Coscia’s trial began on Oct. 26, 2015 and concluded in six days (see “Key points,” below).
The jury deliberated for a little more than one hour before finding Coscia guilty on all 12 criminal counts. Coscia is scheduled to be sentenced in 2016. Each count of commodities fraud carries a maximum sentence of 25 years and a $250,000 fine. Each count of spoofing carries a maximum sentence of 10 years and a $1 million fine.
In addition, in 2013, Coscia settled civil claims brought by the CFTC by paying a $2.8 million fine and consenting to a one-year trading ban. Coscia also settled with the CME in 2013 by paying a $200,000 fine, consenting to a six-month trading and membership ban with the CME, and disgorging more than $1.3 million. Coscia also settled charges with the UK Financial Conduct Authority (FCA). He did not admit or deny the CFTC, FCA or exchange charges.
The Coscia guilty verdict is significant for several reasons. The verdict, and particularly the short length of the jury’s deliberation, demonstrates that spoofing prosecutions are viable and are not too complex for a jury to understand. Criminal authorities and the CFTC may be emboldened to bring more of these cases as a result.
Also, it was difficult for Coscia’s defense team to convince enforcement authorities, and ultimately a jury, about the economic rationale of placing and canceling orders—and particularly large orders—within milliseconds. Finally, an automated self-canceling trading algorithm can be seen as market-manipulative under Dodd-Frank’s anti-spoofing provisions.
With the DOJ’s victory in Coscia, and after more than three years of heightened civil enforcement by the exchanges and CFTC, expect aggressive enforcement of the anti-spoofing provisions to increase. To this end, the CFTC filed a civil complaint in April 2015 against London-based high-frequency trader Navinder Sarao and his firm, Nav Sarao Futures Ltd. The agency alleges Sarao manipulated the CME’s E-mini S&P 500 futures contract by placing—and then promptly canceling or modifying just before execution—hundreds of thousands of “exceptionally large” trades. The agency further alleges that Sarao helped to cause the “flash crash” of 2010. In addition, on Oct. 19, 2015, the CFTC filed suit against Chicago-based trader Igor Oystacher and his firm 3Red Trading LLC on charges of spoofing. The complaint alleges that Oystacher and his firm carried out more than 5,000 spoof orders from December 2011 to January 2014, involving nearly 360,000 underlying contracts—orders that were usually canceled in less than a second.
With Coscia and the CFTC’s earlier guidance in mind, it is prudent for traders to review their trading strategies and algorithms. Firms should consider the following factors when evaluating if their trading strategies and algorithms lead to higher cancellation rates:
- Do trading algorithms call for cancellation of bids and offers in all cases, even when prices move in a favorable direction?

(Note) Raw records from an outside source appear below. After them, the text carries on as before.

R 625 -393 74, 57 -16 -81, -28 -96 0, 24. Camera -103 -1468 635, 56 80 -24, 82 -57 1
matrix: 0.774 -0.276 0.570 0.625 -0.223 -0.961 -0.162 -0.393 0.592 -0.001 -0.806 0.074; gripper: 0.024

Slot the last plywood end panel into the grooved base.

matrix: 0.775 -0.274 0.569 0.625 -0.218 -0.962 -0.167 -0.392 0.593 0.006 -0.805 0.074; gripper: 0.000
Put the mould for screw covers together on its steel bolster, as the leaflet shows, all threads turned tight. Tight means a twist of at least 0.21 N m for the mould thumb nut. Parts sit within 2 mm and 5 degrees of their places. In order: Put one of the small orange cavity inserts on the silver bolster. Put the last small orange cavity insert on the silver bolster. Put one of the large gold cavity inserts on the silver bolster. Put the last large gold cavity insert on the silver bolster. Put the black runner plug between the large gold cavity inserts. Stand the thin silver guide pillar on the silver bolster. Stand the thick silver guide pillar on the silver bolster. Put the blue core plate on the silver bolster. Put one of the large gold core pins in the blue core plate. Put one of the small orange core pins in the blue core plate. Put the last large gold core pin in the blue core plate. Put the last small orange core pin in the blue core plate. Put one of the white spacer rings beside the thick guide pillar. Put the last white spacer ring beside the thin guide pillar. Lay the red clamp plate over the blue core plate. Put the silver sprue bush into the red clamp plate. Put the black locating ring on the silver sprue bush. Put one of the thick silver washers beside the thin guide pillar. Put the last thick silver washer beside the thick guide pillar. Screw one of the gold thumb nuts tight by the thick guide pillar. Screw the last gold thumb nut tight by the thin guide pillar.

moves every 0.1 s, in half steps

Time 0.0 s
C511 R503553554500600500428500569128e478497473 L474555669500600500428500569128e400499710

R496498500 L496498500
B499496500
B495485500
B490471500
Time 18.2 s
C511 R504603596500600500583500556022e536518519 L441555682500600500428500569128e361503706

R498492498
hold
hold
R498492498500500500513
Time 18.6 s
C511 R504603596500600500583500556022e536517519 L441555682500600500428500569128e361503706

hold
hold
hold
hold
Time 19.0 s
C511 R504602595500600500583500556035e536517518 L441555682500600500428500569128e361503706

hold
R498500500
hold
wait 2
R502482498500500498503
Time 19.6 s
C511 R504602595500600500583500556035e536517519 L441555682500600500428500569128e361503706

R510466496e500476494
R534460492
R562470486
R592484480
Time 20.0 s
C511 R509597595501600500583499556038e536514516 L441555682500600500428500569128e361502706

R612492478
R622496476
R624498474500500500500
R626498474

- Are cancellation rates of bids and offers meaningfully higher during contract closing periods?
- Are there differences between fill rates for large vs. small orders?
- Is there a potential connection between cancellation activity and market prices?

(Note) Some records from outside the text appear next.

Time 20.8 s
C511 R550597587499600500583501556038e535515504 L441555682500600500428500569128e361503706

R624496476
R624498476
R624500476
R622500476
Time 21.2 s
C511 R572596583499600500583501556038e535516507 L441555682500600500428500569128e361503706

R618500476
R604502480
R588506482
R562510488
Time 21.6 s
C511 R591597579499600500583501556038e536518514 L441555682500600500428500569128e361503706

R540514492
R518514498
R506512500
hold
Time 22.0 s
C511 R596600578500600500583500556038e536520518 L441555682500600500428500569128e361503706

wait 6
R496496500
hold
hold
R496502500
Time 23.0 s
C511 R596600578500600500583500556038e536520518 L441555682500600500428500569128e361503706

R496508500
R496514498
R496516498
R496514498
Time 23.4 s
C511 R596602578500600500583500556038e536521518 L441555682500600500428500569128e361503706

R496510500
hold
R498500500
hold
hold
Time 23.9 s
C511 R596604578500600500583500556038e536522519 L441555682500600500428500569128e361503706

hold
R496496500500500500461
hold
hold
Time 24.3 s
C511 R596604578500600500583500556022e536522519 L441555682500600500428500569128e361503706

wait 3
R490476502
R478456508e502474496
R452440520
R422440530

- Are cancellations driven by trading in other markets (such as where a strategy is pursued through both the futures markets and the securities markets)?
Firms should also be mindful of order-fill rates generally and have a legitimate rationale for all orders and cancellations. Indeed, firms should evaluate any coding instructions or other computer programming direction to ensure there is a legitimate rationale for the instructions. Finally, traders should be aware of the aggressive push by civil and criminal authorities, often working in tandem and with overseas regulators, in this emerging area of enforcement.